In praise of sons who wear skirts, and the fathers who love them

A recent story popularized by Gawker tells the story of a German father who was spotted wearing a skirt.

This doesn’t sound all that interesting, until you learn that the aforementioned father was wearing a skirt so that his son, who likes to wear dresses, can feel good about his wardrobe choices.

Via Gawker: “I didn’t want to talk my son into not wearing dresses and skirts,” Pickert tells the German feminist magazine EMMA. “He didn’t make friends in doing that in Berlin already and after a lot of contemplation I had only one option left: To broaden my shoulders for my little buddy and dress in a skirt myself. Now[…]he’s simply smiling, when other boys ( and it’s nearly always boys) want

to make fun of him and says: “You only don’t dare to wear skirts and
dresses because your dads don’t dare to either.” That’s how broad his
own shoulders have become by now. And all thanks to daddy in a skirt.
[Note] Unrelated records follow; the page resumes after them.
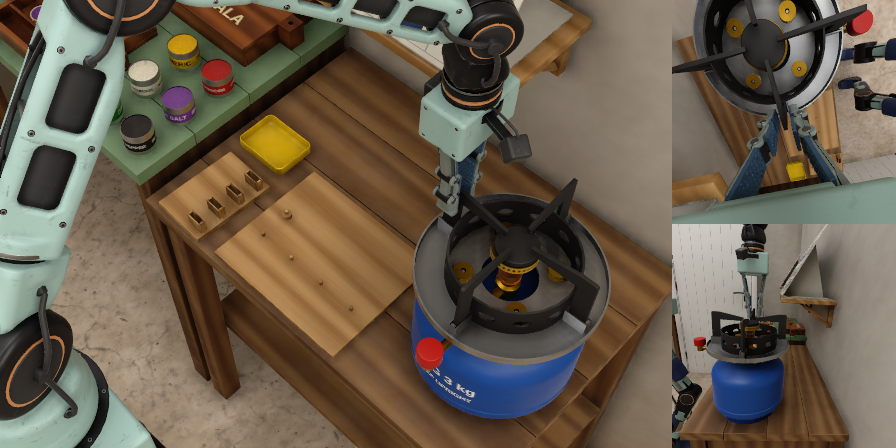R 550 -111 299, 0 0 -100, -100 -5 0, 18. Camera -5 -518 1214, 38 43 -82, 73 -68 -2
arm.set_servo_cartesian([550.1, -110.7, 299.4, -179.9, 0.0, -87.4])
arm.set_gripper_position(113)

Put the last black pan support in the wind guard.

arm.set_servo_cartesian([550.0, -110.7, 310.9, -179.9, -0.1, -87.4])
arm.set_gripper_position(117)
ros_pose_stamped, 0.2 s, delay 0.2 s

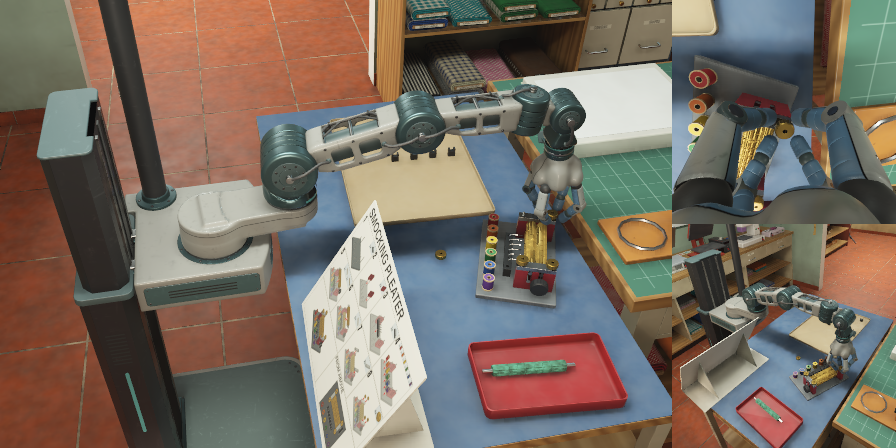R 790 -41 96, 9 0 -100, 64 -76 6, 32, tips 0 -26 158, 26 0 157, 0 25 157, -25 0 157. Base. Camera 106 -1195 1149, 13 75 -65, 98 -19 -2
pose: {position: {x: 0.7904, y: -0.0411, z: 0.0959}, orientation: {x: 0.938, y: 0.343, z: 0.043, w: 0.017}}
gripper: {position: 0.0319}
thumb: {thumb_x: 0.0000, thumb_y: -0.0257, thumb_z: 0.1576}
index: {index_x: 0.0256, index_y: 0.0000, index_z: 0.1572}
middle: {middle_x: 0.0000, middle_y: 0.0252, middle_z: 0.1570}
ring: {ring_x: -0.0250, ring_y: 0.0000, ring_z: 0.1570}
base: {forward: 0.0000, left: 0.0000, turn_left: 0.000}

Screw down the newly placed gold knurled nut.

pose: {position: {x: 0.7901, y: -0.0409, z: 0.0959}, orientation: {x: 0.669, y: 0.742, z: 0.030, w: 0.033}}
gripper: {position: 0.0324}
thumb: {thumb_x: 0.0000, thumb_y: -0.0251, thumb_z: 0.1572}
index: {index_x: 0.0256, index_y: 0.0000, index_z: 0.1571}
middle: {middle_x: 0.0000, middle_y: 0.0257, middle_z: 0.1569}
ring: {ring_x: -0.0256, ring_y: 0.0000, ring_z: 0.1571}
This reminds me of something I saw recently. I was at my niece’s fourth birthday party. There were five kids there, all girls, save for one boy. The boy was about three and was having fun playing with the toys, having cake and ice cream. He also liked to push my niece’s toy vacuum cleaner around the house. When it was time for presents, my niece received a gift of a collection of “princess” dresses. She tore open the box, begging to be allowed to put on the dresses “right now!”

My sister acquiesced, but only on the condition that she let the other girls at the party wear the dresses, too. Well, the little boy felt a little left out of the festivities and asked to put on a dress, too. Without skipping a beat, the boy’s father helped the boy put on the princess gown. He put on the accompanying tiara, smiled, picked up the vacuum and posed for a picture with the rest of the princesses.

I sent my sister a message to relay to the boy’s parents.

I can’t tell you how much it meant to me to see *’s dad help him put on a dress. I know it seems like a trivial thing — as it should be, I think — but the fact that *’s parents thought it was great, creative, productive, inclusive and normal to let * express himself in whatever way he saw fit — whether they fit binary gender norms or not — was amazing to me.

There are great parents out there. And they should be praised.